利己的なことを考える余地はないはずだ。そんなことも理解できなければ、政治家気取りなどやめてもらいたい。
ー品格
・男たるもの、お金の使い方にイヤシさがあってはならない。他意のある土産は受け取らない。
・英国貴族のジェントルマンシップに触発された。
・接待ゴルフが流行っていた時代、運転手を待たせてゴルフするやつはゴルフする資格はない。と言い放つ。
・分をわきまえた服装にする。ヘンリープールのスーツを買ったのは、それなりの年齢になってから。昭和天皇、吉田茂が誂えていた店で自分にはまだ早いと感じていた。
・カントリージェントルマン。地方に住み、中央の政治に目を光らせる。
ー趣味
・オイリーボーイとして、17歳から車に熱中。留学中はブガッティとベントレーに乗る。
・武相荘で友人達と酌み交わした酒もそうだが、別荘の軽井沢での酒もしかりロンドンのバーでのことも人間関係の機微が見える。
⇨次郎は酒を通して人間の機微も存分に味わった。
●感想
・まず、何よりカッコいい!顔もいいし背も高いしモデル体型で中身までジェントルマンという誰もが惹かれてしまう人物。
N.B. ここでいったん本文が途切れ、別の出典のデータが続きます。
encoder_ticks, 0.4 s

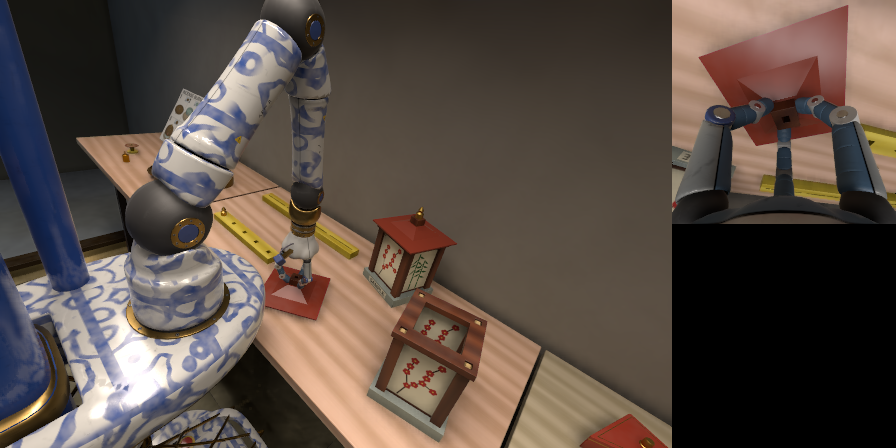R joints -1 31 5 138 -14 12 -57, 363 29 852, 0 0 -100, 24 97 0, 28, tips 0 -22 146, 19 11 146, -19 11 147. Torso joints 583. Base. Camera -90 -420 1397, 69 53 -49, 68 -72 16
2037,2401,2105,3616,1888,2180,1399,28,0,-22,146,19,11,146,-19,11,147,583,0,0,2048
特にカッコいいと感じたのは、『困っているときは助けるもんだ』として、戦争中、食糧難時代、自分で収穫した農作物を友人達の家に行き玄関にこそっとおいて何も言わずに帰ったという逸話である。非常にクールで弱い人や困っている人には優しい一面だと思う。
・無駄だとわかっていても言うべきことは言う勇気を持つことは大事だと感じた。日本国憲法成立に対して決して妥協しない発言をする姿勢はいついかなる時も曲げない信念を持っている表れだと思う。
・誰に対しても言うべきこと、本当のことを言う。常にブレることのないプリンシプルを持ちたいと思った。あらゆる権力に屈しない、天皇にもきちんと物事を言う姿勢は誰もが参考にすべきだと思う。